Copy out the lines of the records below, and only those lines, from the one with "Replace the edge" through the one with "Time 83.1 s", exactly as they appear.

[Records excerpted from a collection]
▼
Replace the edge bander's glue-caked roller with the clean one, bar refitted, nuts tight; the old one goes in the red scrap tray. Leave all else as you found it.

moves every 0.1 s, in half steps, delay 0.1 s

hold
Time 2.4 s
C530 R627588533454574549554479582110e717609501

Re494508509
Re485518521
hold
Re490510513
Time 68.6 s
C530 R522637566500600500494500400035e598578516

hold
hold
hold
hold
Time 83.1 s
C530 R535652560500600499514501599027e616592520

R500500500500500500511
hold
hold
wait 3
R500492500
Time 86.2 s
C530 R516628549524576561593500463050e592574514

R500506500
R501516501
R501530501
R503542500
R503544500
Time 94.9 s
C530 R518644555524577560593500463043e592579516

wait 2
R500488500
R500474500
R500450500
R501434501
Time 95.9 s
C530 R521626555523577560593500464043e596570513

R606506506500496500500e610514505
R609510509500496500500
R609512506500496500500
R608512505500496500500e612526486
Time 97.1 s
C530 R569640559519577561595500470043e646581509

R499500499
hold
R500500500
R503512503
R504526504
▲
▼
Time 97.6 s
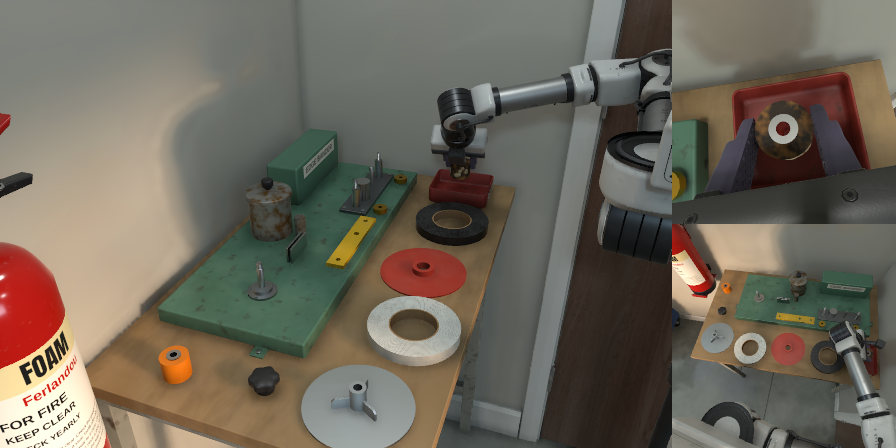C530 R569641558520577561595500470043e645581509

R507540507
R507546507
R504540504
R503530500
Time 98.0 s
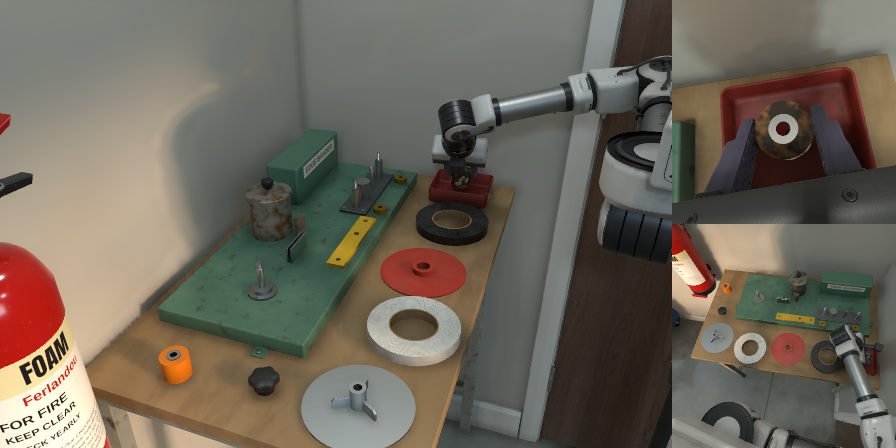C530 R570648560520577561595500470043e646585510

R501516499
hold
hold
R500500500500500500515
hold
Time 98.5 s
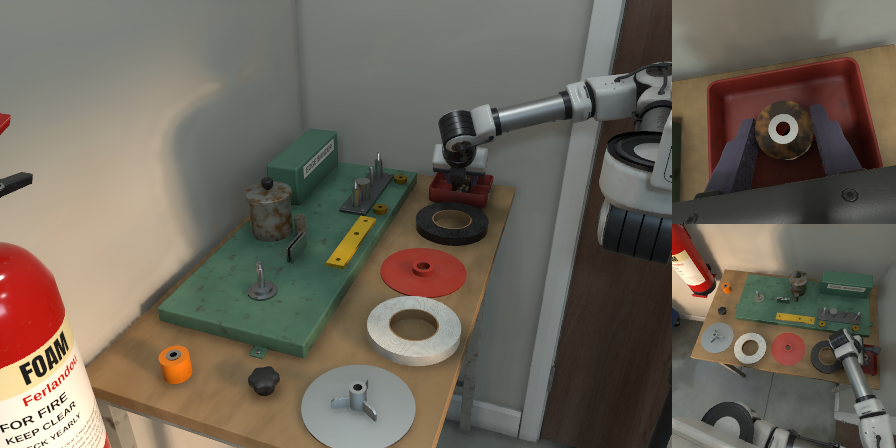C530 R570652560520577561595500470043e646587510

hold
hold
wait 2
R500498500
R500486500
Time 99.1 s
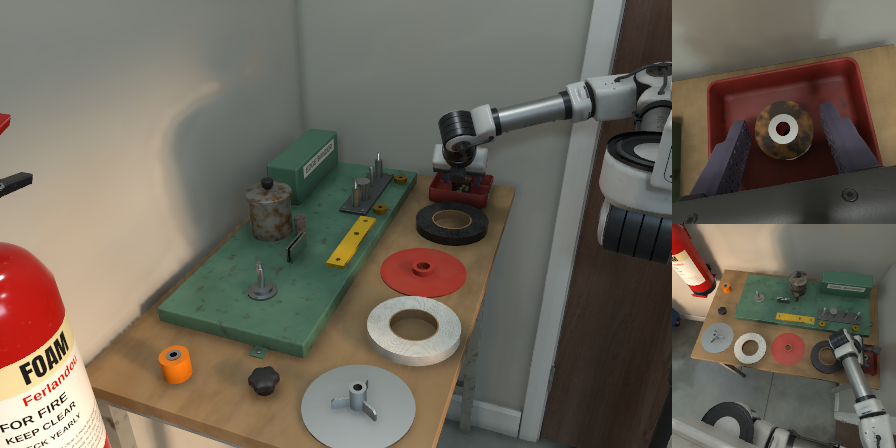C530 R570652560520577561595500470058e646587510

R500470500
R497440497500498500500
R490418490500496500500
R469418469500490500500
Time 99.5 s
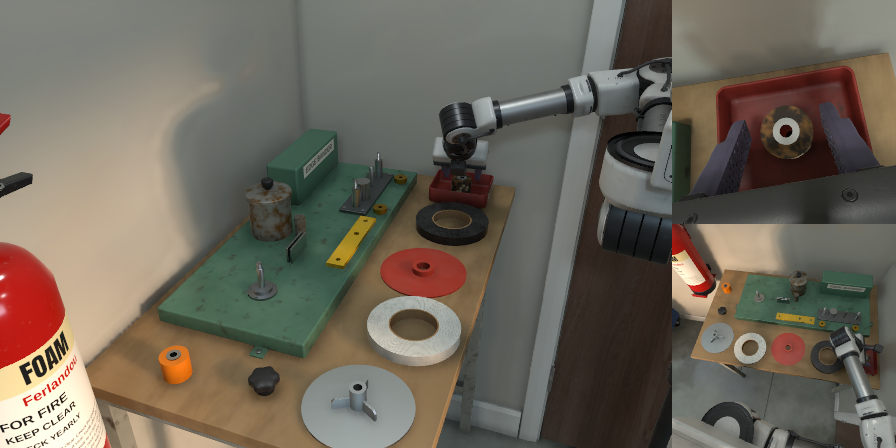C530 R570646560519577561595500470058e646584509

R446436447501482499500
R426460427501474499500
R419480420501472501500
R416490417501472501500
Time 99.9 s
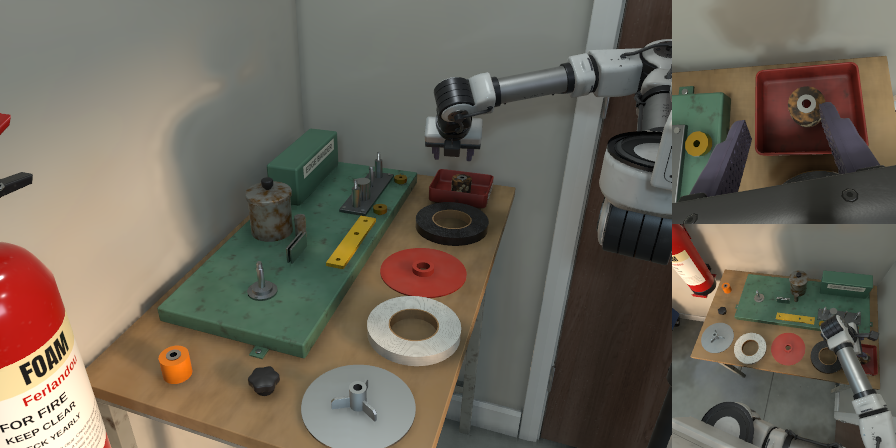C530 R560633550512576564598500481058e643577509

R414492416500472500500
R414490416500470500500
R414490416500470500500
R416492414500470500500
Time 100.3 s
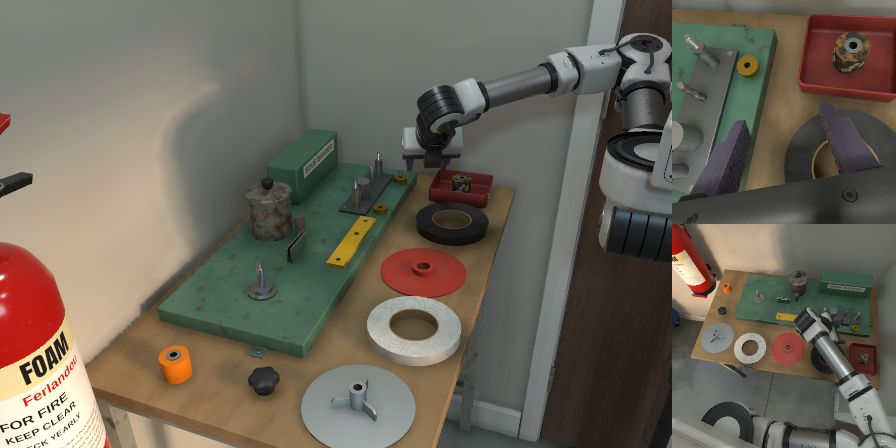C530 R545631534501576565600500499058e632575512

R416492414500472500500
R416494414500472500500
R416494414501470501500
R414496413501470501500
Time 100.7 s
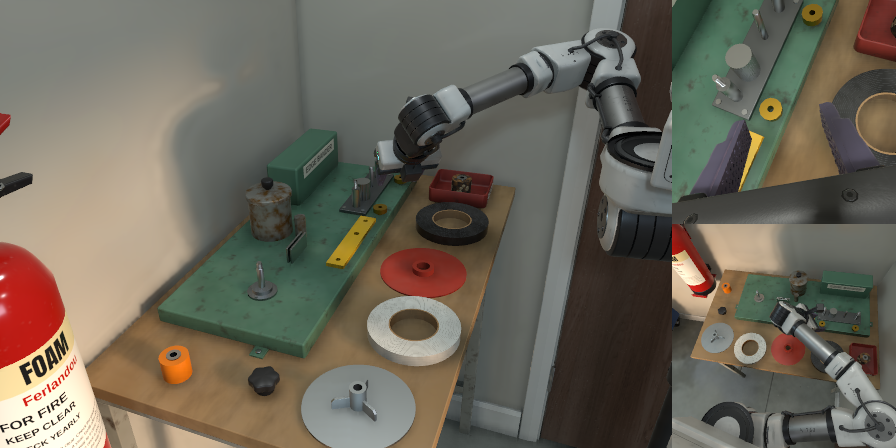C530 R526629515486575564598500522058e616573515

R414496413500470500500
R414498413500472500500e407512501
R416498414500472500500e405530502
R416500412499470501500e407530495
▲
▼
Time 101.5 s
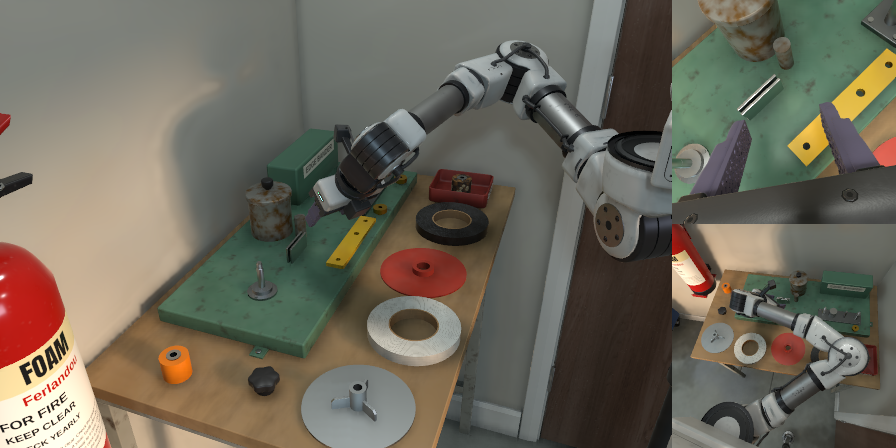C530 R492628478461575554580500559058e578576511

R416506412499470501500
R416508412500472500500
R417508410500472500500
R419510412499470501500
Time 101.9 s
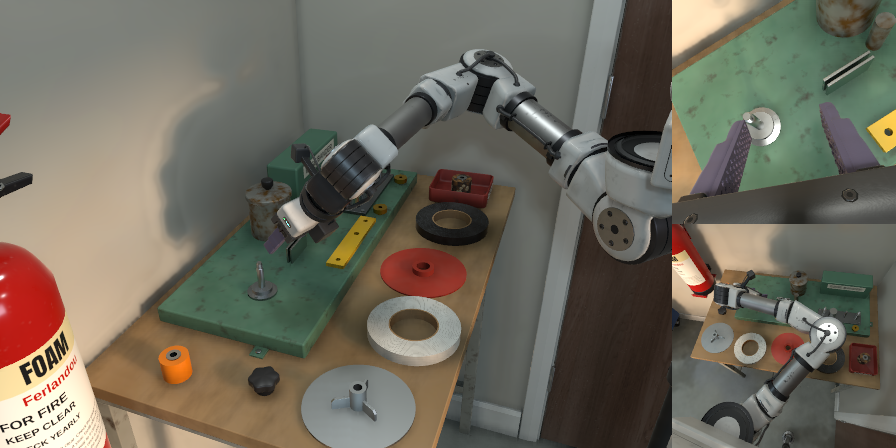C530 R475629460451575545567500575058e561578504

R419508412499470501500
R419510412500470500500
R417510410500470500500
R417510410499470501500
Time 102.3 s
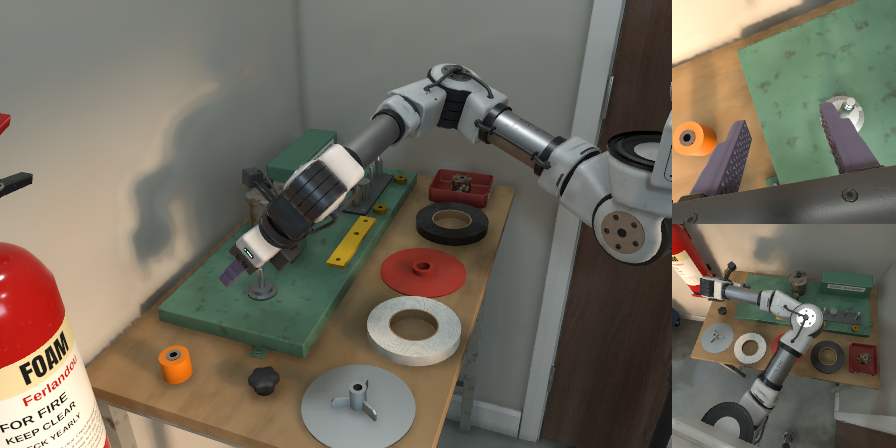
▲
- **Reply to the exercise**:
Replace the edge bander's glue-caked roller with the clean one, bar refitted, nuts tight; the old one goes in the red scrap tray. Leave all else as you found it.

moves every 0.1 s, in half steps, delay 0.1 s

hold
Time 2.4 s
C530 R627588533454574549554479582110e717609501

Re494508509
Re485518521
hold
Re490510513
Time 68.6 s
C530 R522637566500600500494500400035e598578516

hold
hold
hold
hold
Time 83.1 s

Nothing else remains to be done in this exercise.